The output of a developer (on a good day, anyway) is patches. The MQ extension lets you treat a stack of patches as works-in-progress. You can apply them as Mercurial changesets, unapply them, edit them, and when they're done, turn them into permanent changesets and push them.

Each repository has its own queue of patches managed by MQ. They're just stored as files in a special directory, repository/.hg/patches.

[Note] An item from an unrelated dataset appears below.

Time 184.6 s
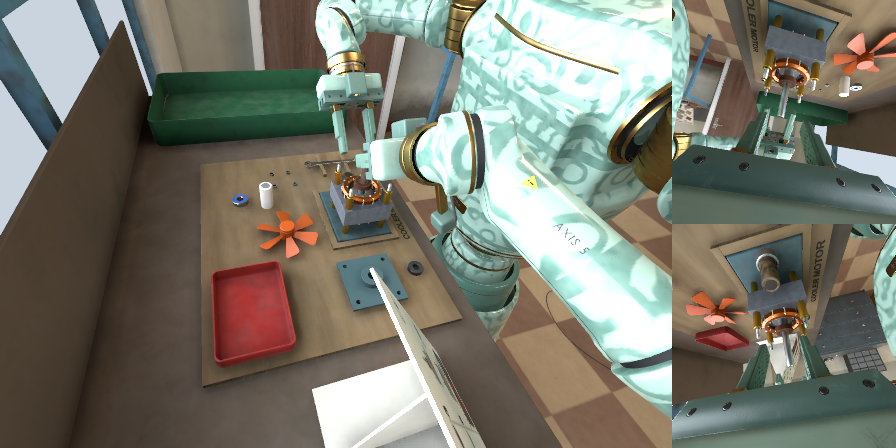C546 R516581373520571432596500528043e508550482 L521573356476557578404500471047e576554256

To enable MQ, put this in your $HOME/.hgrc file:

[extensions]
hgext.mq =
[diff]
git = 1

Then, in the repository where you want to use MQ, type

hg qinit -c

This creates the patches directory and makes a separate hg repository in there for tracking your patches. (Advice: Don't skip this step. The separate hg repo is kinda weird, but the good news is, you never really have to think about it or look at it... until it saves your life.)

The life of a patch

The simplest possible life story of an MQ patch goes something like:

  • Make some changes in your working directory.
  • Use hg qnew -f bug-155443 to turn those changes into a patch. This is kinda like committing, only the commit isn't permanent.
  • Continue editing. Use hg qrefresh periodically to put those new changes into the patch, and you use hg qcommit -m "backup" to make a permanent record of your work.
  • Use hg qdiff to review your changes so far.
  • When the patch is complete and reviewed, use hg qrefresh -e to give it a commit message, then hg qdelete -r bug-155443 to turn the patch into a permanent changeset.
  • Finally, hg push your patch to a public repository.

Commands

The basic MQ commands are:

hg qnew patch-name
Make a new empty patch and give it a name. The new patch is applied when it's created. That means it's a changeset. If you do hg log -r . you'll see it. All the other hg commands, like hg annotate and hg grep, see it as a regular changeset.
Most people use hg qnew -f patch-name. The -f flag here means "take all these uncommitted changes in my working copy and make a new patch out of them".
hg qrefresh
Update the current patch to include your latest uncommitted changes. You'll do this often.
hg qcommit -m "backup"
Save a snapshot of your .hg/patches directory as a Mercurial revision in the .hg/patches repository. Do this often, too.
hg qpop
Unapply a patch. This removes the changeset. The patch is set aside in your .hg/patches directory. You can do other work, then re-apply your patch later.
If you have multiple patches applied, you can hg qpop -a to unapply them all.
hg qpush {{mediawiki.external('<var>patch-name</var>')}}
Apply an unapplied patch. If the patch is out of date—that is, if you've done hg update since the last time you refreshed it—then you might get rejects! The only thing to do in that case is to apply the rejects manually and hg qrefresh.
With a patch name, this applies patches until the desired patch is on top.
hg qpush -a applies them all.
hg qrefresh -e
hg qdelete -r patchname
"Finish" the bottommost applied patch. It becomes a permanent changeset, suitable for pushing.
The qrefresh -e lets you set the commit message the way you want it. (You can use hg qrefresh -m "message" instead, if you like.)
The qdelete command removes the patch from your .hg/patches directory (and from MQ's oversight generally).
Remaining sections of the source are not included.